The key fact that he's using without clearly stating it is that a uniformly continuous function on a dense subset of a metric space uniquely extends to a uniformly continuous function on the full metric space. If Evans assumed that $u$ were uniformly continuous on all of $U$, then the density of $U$ in $\bar{U}$ would give us the extension of $u$ to $\partial U$ immediately. However, he only assumes the local uniform continuity condition, so we need to do a bit more work. The idea is that if we fix a point $p \in \partial U$ and consider the ball $B(p,r)$, then $U \cap B(p,r)$ is dense in $\bar{U} \cap B(p,r)$, and our function $u$ is uniformly continuous in the former set by assumption. So, we can extend it uniquely to a continuous function on $\bar{U} \cap B(p,r)$, which in particular allows us to uniquely assign values to $u$ on $\partial U \cap B(p,r)$. This works for all $p \in \partial U$, and so we can uniquely extend $u$ to $\partial U$ using this trickery, and the resulting extension is continuous.
On the other hand, you can ask about the space
$$
\dot{C}(\bar{U}) = \{u : \bar{U} \to \mathbb{R} \;\vert\; u \text{ is continuous on } \bar{U}\}
$$
(I've added the dot to distinguish this from his space). We've just seen that any $u \in C(\bar{U})$ (his space) uniquely extends to define an element of $\dot{C}(\bar{U})$. On the other hand, any $u \in \dot{C}(\bar{U})$ restricted to $U$ defines an element of $C(\bar{U})$ since $u$ will be uniformly continuous on compact subsets of $\bar{U}$, and any bounded subset of $U$ will be contained in such a compact subset.
Ultimately, what we've done is built a linear extension isomorphism (you can check easily that it's linear) $E : C(\bar{U}) \to \dot{C}(\bar{U})$, and a linear restriction isomorphism $R: \dot{C}(\bar{U}) \to C(\bar{U})$ such that $ER = I$ and $RE = I$. In other words, these spaces are naturally isomorphic via these extension and restriction processes.

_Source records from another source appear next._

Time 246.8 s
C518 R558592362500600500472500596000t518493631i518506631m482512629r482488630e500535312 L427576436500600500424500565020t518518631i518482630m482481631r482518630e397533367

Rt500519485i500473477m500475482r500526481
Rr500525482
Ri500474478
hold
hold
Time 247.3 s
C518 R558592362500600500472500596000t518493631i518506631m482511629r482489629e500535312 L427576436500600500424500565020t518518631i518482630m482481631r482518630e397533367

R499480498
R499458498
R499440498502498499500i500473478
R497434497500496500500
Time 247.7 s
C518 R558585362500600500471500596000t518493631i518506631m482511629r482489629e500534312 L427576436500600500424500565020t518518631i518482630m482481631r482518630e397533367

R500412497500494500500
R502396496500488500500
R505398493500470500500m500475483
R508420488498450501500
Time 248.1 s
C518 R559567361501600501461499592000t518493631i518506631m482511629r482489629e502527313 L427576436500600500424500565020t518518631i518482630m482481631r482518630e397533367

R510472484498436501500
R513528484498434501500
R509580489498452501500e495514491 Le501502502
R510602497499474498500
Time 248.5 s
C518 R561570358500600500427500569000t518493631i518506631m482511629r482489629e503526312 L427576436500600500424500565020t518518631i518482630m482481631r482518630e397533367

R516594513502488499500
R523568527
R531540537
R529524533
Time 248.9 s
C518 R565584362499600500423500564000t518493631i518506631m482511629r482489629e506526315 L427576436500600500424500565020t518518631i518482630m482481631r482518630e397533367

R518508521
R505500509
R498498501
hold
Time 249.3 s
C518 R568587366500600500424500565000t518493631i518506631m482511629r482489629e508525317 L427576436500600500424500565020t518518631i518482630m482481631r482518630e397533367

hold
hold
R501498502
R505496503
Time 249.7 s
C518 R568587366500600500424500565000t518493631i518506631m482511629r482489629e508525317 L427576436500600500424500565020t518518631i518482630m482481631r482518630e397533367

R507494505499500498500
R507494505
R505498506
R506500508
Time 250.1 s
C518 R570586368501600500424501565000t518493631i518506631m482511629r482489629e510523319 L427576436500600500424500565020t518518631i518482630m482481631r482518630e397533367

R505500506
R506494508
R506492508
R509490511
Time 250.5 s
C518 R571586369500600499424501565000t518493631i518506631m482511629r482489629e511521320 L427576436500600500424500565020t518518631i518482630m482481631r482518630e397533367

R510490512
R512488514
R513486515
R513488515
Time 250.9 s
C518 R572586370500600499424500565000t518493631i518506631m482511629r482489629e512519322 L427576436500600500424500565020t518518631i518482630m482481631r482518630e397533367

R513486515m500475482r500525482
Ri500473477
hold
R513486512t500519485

So, what's the point? In some sense the space $C(\bar{U})$ is preferable because it only requires the functions involved to be defined on $U$. This means that statements like $W^{k,p}(U) \hookrightarrow C(\bar{U})$ (for appropriate Sobolev parameters $k,p$) are slightly more natural because the functions in the Sobolev space are only defined on $U$ a priori. If we were to write $W^{k,p}(U) \hookrightarrow \dot{C}(\bar{U})$, then there would be a slight abuse of notation in that the functions in the first space are only defined a priori in the smaller space $U$. This isn't a big deal, as we've seen above with $E$, and many texts simply gloss over this issue and take the statement $W^{k,p}(U) \hookrightarrow \dot{C}(\bar{U})$ to mean
$$
W^{k,p}(U) \hookrightarrow C(\bar{U}) \xrightarrow{E} \dot{C}(\bar{U}).
$$
EDIT: Here is a proof of the claim that $U \cap B(p,r)$ is dense in $\bar{U} \cap B(p,r)$ in any metric space. Let $\varepsilon >0$ and pick a point $y \in \bar{U} \cap B(p,r)$. We know that $\bar{U} = U \cup \partial U$. If $y \in U \cap B(p,r)$, then we simply pick $x = y \in U \cap B(p,r)$ and note that $d(x,y) = 0 < \varepsilon$. Suppose, then, that $y \in \partial U \cap B(p,r)$. By definition of the boundary, we can pick $x \in U \cap B(y,s)$ for $s = \min\{\varepsilon, r-d(y,p) \}$. Then, certainly, $d(x,y) < s \le \varepsilon$, but also $d(x,p) \le d(x,y) + d(y,p) < s + d(y,p) \le r$, so $x \in U \cap B(p,r)$. We have now shown that for every $y \in \bar{U} \cap B(p,r)$ and $\varepsilon >0$ there exists $x \in U \cap B(p,r)$ such that $d(x,y) < \varepsilon$, so $U \cap B(p,r)$ is dense in $\bar{U} \cap B(p,r)$.